Nguyen’s attempt to create a Herculean race between humanity and corporate greed only yields a pile of fractured ankles. Enter cousins Vincent (Jesse Eisenberg) and Anton (Alexander Skarsgård), who hire Marc (Michael Mando) to lay a fiber-optic cable from Kansas to stock exchange servers in New Jersey. Their hope is to gain an advantage over traders without alerting their wealthy ex-employer, Eva Torres (Salma Hayek). I started the film expecting a Wolf of Wall Street meets Ocean’s Eleven fueled heist. Yet, as the credits rolled, my only thought was: All of this to save a millisecond?

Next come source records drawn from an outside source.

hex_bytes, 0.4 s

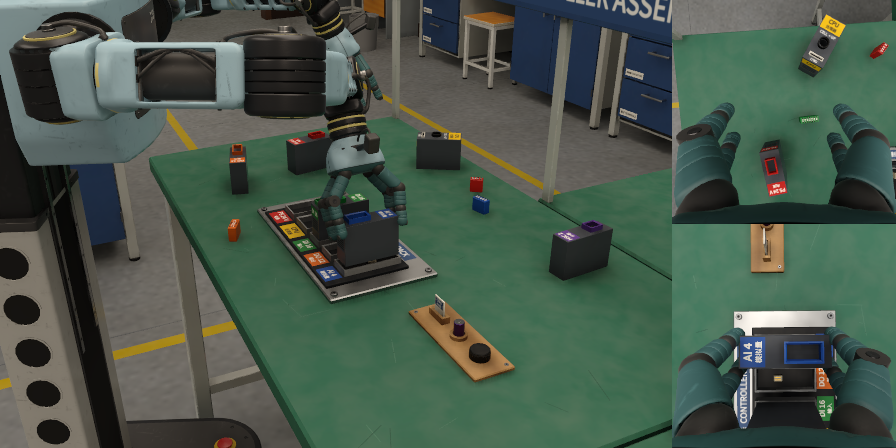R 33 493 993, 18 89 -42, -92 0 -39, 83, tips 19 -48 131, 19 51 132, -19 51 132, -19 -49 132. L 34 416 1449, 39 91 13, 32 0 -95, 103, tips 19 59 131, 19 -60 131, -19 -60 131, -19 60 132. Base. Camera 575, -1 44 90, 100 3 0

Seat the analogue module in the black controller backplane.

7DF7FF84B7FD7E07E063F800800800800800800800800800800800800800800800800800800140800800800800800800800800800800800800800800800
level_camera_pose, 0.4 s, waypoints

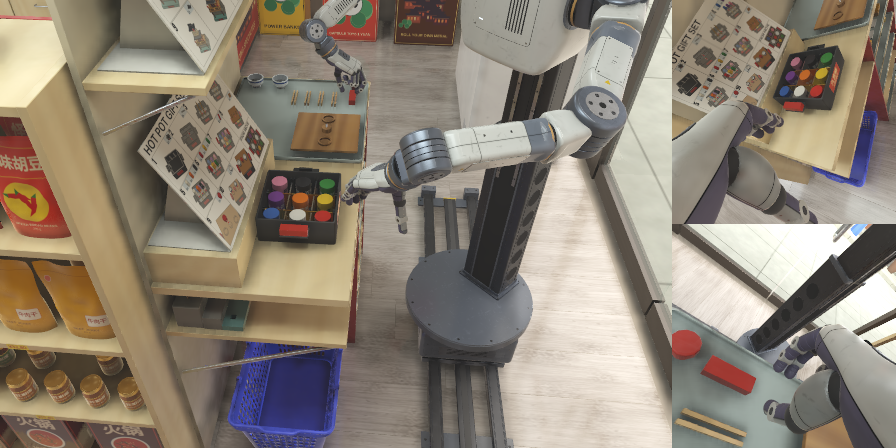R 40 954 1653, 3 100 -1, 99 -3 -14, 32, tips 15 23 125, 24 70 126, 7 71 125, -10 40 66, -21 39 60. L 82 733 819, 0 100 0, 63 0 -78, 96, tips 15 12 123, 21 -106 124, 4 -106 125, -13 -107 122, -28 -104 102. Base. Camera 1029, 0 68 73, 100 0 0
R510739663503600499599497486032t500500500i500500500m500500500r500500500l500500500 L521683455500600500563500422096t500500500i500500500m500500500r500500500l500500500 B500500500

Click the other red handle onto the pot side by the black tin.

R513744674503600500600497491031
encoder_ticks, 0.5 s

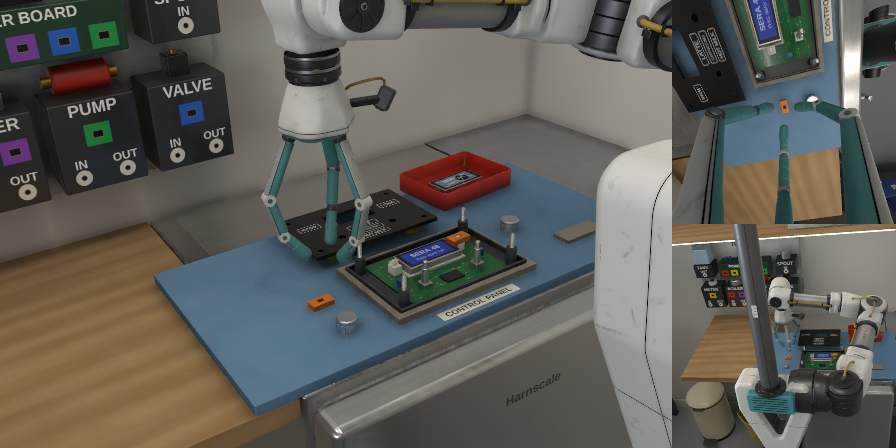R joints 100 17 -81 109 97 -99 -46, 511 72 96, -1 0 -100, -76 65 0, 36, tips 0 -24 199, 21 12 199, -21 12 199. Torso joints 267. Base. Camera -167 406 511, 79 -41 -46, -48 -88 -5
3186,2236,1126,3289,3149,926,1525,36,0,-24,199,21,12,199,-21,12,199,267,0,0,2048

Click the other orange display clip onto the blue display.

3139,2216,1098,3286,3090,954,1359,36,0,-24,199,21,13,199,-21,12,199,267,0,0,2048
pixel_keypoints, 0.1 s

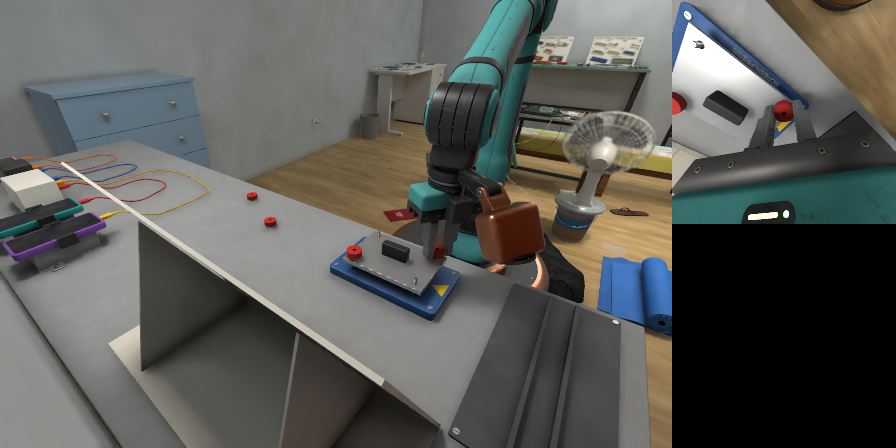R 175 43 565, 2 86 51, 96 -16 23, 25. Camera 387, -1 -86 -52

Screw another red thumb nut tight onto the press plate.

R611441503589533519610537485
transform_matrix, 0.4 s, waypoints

Why?

Photo: Sébastien Raymond - @Earhlings Productions/Belga Productions 2017

Like most art forms, I believe cinema is entirely subjective, but it took less than a millisecond for The Hummingbird Project to achieve a skittering pace filled with dull subject matter.  We never really get a sense of why Vincent is the way he is. There’s a flashback about his childhood and somewhere along the way he’s diagnosed with stomach cancer. Perhaps this was Nguyen’s attempt to humanize the character, alongside an unrecognizable Skarsgård—stooped-over and uncomfortable in his own genius, or opposite Hayek’s corporate Cersei Lannister—who will stop at nothing to thwart their plan.

I’m sure there’s the possibility of a good movie buried inside the The Hummingbird Project but for me it felt like an afterthought.

In the End: Maybe a taste of Eisenberg’s Lex Luthor or Skarsgård’s Eric Northman—however off book—could’ve breathed some life into this inept plot.